Post by MrsCK on Tue Jul 08, 2008 7:47 am

Dollar Rises as Bernanke Says Fed May Extend Lending Into 2009
By Ye Xie and Agnes Lovaszwww.bloomberg.com





July 8 (Bloomberg) -- The dollar rose against the euro for
the first time in three days as Federal Reserve Chairman Ben S.
Bernanke said the bank may extend securities dealers' access to
direct loans into 2009.

The U.S. currency erased losses that came yesterday on
concern Fannie Mae and Freddie Mac, the two largest U.S.
providers of home financing, may need to raise additional
capital. China's yuan remained higher against the dollar after
the Group of Eight nations signaled they're seeking gains in
currencies of countries with trade surpluses.


``Bernanke's comments contributed to the turnaround to the
dollar,'' said Stephen Malyon, a currency strategist at Scotia
Capital Inc. in Toronto. ``It helped alleviate some of the
concern about credit markets.''

The dollar rose 0.3 percent to $1.5678 per euro at 9:25
a.m. in New York, from $1.5726 yesterday. The yen climbed 0.3
percent to 168.13 per euro, from 168.55. It traded at 107.25 per
dollar, compared with 107.18.

China's yuan rose as much as 0.2 percent to 6.8510 per
dollar, near the strongest since a dollar link ended in July
2005, on speculation the government will allow faster gains in
the currency to help curb inflation.

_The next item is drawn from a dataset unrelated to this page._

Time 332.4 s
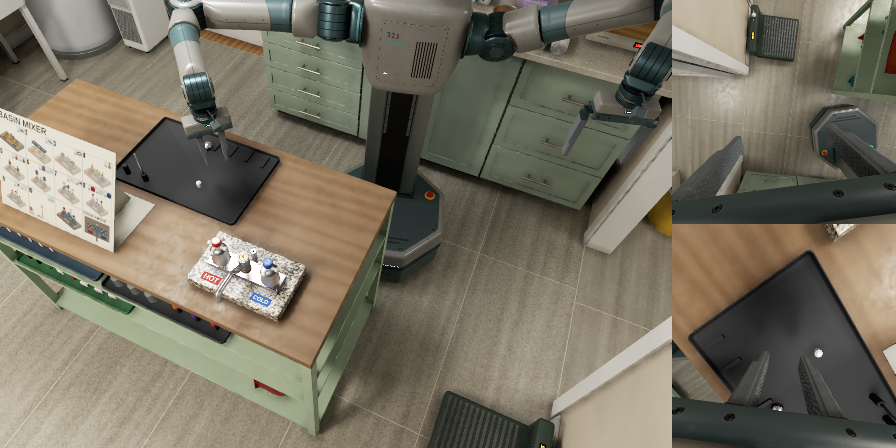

The G-8 leaders indicated
emerging-market countries such as China need to help stabilize
the world economy by allowing their currencies to appreciate.

G-8 Statement
``In some emerging economies with large and growing current
account surpluses, it is crucial that their effective exchange
rates move so that necessary adjustment will occur,''
the G-8
leaders said in a statement during their summit in Japan.
Central bankers aren't attending the meeting, and the statement
didn't make further mention of currency markets.


President George W. Bush told his G-8 counterparts that
maintaining a strong U.S. dollar was in the best interests of
the world's biggest economy, according to administration adviser
Dan Price.

The dollar increased against the euro today as Bernanke
said in a speech to a Federal Deposit Insurance Corp. conference
in Arlington, Virginia, that the Fed is committed to financial
stability. He said the central bank is ``considering several
options, including extending the duration of our facilities for
primary dealers beyond year-end.''

The Fed's Primary Dealer Credit Facility, which provides
direct loans, and the Term Securities Lending Facility, which
auctions as much as $200 billion in Treasuries, were created in
March in response to the credit crisis and collapse of Bear
Stearns Cos. Both programs are aimed at the 20 primary dealers
in U.S. government debt.

Bernanke `Attentive'
Bernanke said on June 3 that he's ``attentive'' to the
effect of the dollar's decline on inflation. Treasury Secretary
Henry Paulson and Bernanke are scheduled to testify before
Congress on July 10.


The dollar fell 0.1 percent yesterday against the euro as a
report from Lehman Brothers Holdings Inc. said Fannie and
Freddie may need to raise a total of $75 billion in capital.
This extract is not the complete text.